Она, как слепая, легко провела пальцем по его лицу.
И тут Аржанов понял, что дело плохо…
…Вся кровь его закипела, голова пошла кругом, а что вытворяла плоть! Судорожно распрямляясь в тесных кюлотах, она причиняла враз боль и такое блаженство, что Аржанов схватил девушку за бедра и с силой притиснул к себе, чтобы получить хоть малое облегчение. Не тут-то было! Новые бешеные судороги неутоленного желания опоясали его, и он, застонав, уткнулся в нежную шею губами, бормоча исступленно:
– Дай утеху телу моему! Дай!
Ох, так вот что томило его с первого мгновения встречи! Он захотел ее… нет, не так. Он возжелал, взалкал ее – как умирающий от голода и жажды алчет пищи и питья, как удушаемый алчет глотка воздуха. Кровь бухала в висках, все плыло перед глазами, он впивался губами в нежную запрокинутую шею, нетерпеливыми руками обнажая ей плечи, бестолково дергая шнуровку лифа.
«Что со мной? – прорывался сквозь шум в голове чей-то незнакомый голос. – Что со мной? Я сошел с ума. Меня отравили!»
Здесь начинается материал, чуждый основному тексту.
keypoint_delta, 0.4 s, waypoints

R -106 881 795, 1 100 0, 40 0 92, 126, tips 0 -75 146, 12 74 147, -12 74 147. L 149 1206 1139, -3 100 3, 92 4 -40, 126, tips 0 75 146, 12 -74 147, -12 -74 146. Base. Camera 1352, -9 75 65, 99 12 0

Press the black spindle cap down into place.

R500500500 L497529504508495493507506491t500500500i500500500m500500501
Аржанов с трудом узнал этот голос. Он слышал его прежде – другим: трезвым, спокойным, насмешливым. Это был голос того, былого Аржанова, каким он был какой-нибудь час, полчаса, несколько мгновений назад. Словно бы некая неведомая сила преобразила, переродила его. У него маковой росины во рту за это время не было, но все же некий яд попал в его кровь и растекся по ней, проник в сердце, заставляя его то разрываться от пьянящего желания, то сжиматься от страха: а что, если он будет отвергнут? И не меньшим ужасом наполняла его мысль: а вдруг она сейчас привычно бухнется на спину, разведет ноги и скажет лениво: «Ну, давай, соколик, бери, чего хошь, да только знай: я плату вперед прошу!»
Ему хотелось одновременно и оттолкнуть ее – и слиться с нею. Умереть – и жить. Да что же, что же это? Как пережить эту пытку, как выстоять пред ураганом чувств?
В последнем усилии отрезвления он встряхнул ее, заставил выпрямиться, взглянул в глаза – и сердце его вновь зашлось: они не были сонными, безучастными, они смотрели изумленно, и были омыты слезами, и губы ее дрожали. Вдруг потянулась к нему, легко обняла за шею, прильнула к губам, шепча:
– Ох, милый, сон мой сладкий, свет мой ясный… милый, милый…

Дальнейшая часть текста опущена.